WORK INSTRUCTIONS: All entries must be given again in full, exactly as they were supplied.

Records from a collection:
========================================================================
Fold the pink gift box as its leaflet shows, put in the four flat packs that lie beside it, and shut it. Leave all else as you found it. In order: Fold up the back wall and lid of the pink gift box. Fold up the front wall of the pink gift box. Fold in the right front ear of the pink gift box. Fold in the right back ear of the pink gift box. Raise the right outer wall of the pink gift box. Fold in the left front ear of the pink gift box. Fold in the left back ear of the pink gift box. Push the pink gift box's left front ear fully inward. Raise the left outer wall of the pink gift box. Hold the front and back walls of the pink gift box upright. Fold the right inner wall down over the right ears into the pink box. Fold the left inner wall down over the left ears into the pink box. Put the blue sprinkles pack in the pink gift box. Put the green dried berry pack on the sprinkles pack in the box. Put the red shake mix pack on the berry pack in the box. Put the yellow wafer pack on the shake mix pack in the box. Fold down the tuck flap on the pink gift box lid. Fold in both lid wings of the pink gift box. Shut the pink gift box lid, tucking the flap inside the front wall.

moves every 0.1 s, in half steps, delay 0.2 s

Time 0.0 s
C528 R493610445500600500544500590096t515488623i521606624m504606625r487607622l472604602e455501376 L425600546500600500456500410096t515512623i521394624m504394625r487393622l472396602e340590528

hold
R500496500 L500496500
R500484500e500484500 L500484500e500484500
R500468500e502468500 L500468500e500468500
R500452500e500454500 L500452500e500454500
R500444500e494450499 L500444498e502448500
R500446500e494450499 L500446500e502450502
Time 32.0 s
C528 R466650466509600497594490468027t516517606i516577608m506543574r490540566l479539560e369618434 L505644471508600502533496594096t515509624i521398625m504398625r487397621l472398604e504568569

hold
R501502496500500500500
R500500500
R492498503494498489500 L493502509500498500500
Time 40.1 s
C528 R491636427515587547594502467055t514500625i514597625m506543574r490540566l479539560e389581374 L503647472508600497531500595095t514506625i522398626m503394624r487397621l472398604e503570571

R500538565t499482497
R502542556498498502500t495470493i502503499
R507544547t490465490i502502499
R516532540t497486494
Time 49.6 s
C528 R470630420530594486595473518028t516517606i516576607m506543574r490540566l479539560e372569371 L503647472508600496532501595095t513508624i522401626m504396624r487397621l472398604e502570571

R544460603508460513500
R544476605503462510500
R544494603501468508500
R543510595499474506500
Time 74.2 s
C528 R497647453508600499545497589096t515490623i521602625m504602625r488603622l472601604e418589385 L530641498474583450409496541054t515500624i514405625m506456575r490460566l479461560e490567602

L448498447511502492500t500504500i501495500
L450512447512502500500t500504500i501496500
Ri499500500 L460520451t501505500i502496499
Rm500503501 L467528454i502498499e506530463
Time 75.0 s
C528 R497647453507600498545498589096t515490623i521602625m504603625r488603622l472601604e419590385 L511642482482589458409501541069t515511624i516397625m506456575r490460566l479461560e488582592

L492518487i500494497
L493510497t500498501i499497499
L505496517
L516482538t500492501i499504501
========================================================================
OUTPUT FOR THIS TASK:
Fold the pink gift box as its leaflet shows, put in the four flat packs that lie beside it, and shut it. Leave all else as you found it. In order: Fold up the back wall and lid of the pink gift box. Fold up the front wall of the pink gift box. Fold in the right front ear of the pink gift box. Fold in the right back ear of the pink gift box. Raise the right outer wall of the pink gift box. Fold in the left front ear of the pink gift box. Fold in the left back ear of the pink gift box. Push the pink gift box's left front ear fully inward. Raise the left outer wall of the pink gift box. Hold the front and back walls of the pink gift box upright. Fold the right inner wall down over the right ears into the pink box. Fold the left inner wall down over the left ears into the pink box. Put the blue sprinkles pack in the pink gift box. Put the green dried berry pack on the sprinkles pack in the box. Put the red shake mix pack on the berry pack in the box. Put the yellow wafer pack on the shake mix pack in the box. Fold down the tuck flap on the pink gift box lid. Fold in both lid wings of the pink gift box. Shut the pink gift box lid, tucking the flap inside the front wall.

moves every 0.1 s, in half steps, delay 0.2 s

Time 0.0 s
C528 R493610445500600500544500590096t515488623i521606624m504606625r487607622l472604602e455501376 L425600546500600500456500410096t515512623i521394624m504394625r487393622l472396602e340590528

hold
R500496500 L500496500
R500484500e500484500 L500484500e500484500
R500468500e502468500 L500468500e500468500
R500452500e500454500 L500452500e500454500
R500444500e494450499 L500444498e502448500
R500446500e494450499 L500446500e502450502
Time 32.0 s
C528 R466650466509600497594490468027t516517606i516577608m506543574r490540566l479539560e369618434 L505644471508600502533496594096t515509624i521398625m504398625r487397621l472398604e504568569

hold
R501502496500500500500
R500500500
R492498503494498489500 L493502509500498500500
Time 40.1 s
C528 R491636427515587547594502467055t514500625i514597625m506543574r490540566l479539560e389581374 L503647472508600497531500595095t514506625i522398626m503394624r487397621l472398604e503570571

R500538565t499482497
R502542556498498502500t495470493i502503499
R507544547t490465490i502502499
R516532540t497486494
Time 49.6 s
C528 R470630420530594486595473518028t516517606i516576607m506543574r490540566l479539560e372569371 L503647472508600496532501595095t513508624i522401626m504396624r487397621l472398604e502570571

R544460603508460513500
R544476605503462510500
R544494603501468508500
R543510595499474506500
Time 74.2 s
C528 R497647453508600499545497589096t515490623i521602625m504602625r488603622l472601604e418589385 L530641498474583450409496541054t515500624i514405625m506456575r490460566l479461560e490567602

L448498447511502492500t500504500i501495500
L450512447512502500500t500504500i501496500
Ri499500500 L460520451t501505500i502496499
Rm500503501 L467528454i502498499e506530463
Time 75.0 s
C528 R497647453507600498545498589096t515490623i521602625m504603625r488603622l472601604e419590385 L511642482482589458409501541069t515511624i516397625m506456575r490460566l479461560e488582592

L492518487i500494497
L493510497t500498501i499497499
L505496517
L516482538t500492501i499504501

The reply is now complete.